Using ChIPseeker and ggplot2 to plot coverage and average profile around TSS for each sample (one plot type per sample).
- params.chipseeker__promoter_up: promoter start; upstream from TSS site. Default: 1500.
- params.chipseeker__promoter_down: promoter end; downstream from TSS site. Default: 500.
- Coverage plots:
Figures_Individual/1_Preprocessing/ATAC__peaks__coverage/${sample}__peaks_coverage.pdfFigures_Merged/1_Preprocessing/ATAC__peaks__coverage.pdf.
- Average profile plots:
Figures_Individual/1_Preprocessing/ATAC__peaks__average_profile/${sample}__average_profile.pdfFigures_Merged/1_Preprocessing/ATAC__peaks__average_profile.pdf.

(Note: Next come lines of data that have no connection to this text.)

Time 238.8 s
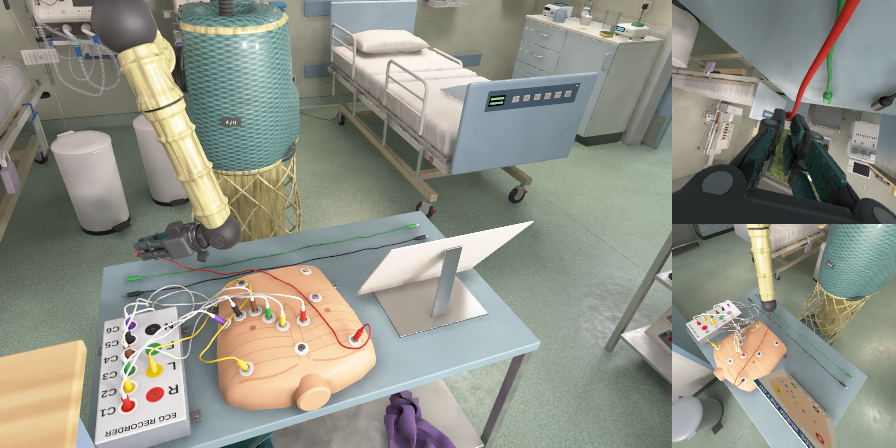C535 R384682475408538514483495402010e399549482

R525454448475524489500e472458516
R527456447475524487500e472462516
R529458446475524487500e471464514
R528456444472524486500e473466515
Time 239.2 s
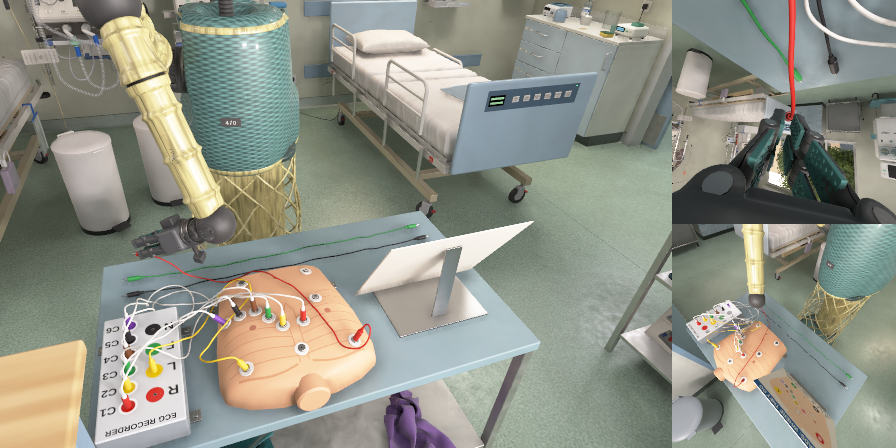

Using ChIPseeker and ggplot2 to plot coverage and average profile around TSS for all samples grouped (one plot type for all samples).
- params.chipseeker__promoter_up: promoter start; upstream from TSS site. Default: 1500.
- params.chipseeker__promoter_down: promoter end; downstream from TSS site. Default: 500.
- Average profile plots:
ATAC__peaks__grouped__average_profile.pdf
- Annotation barplots:
ATAC__peaks__grouped__annotation_barplot.pdf
- Distance to TSS:
ATAC__peaks__grouped__distance_to_TSS.pdf.
Figures_Individual/1_Preprocessing/ATAC__peaks__grouped_plots.Figures_Merged/1_Preprocessing.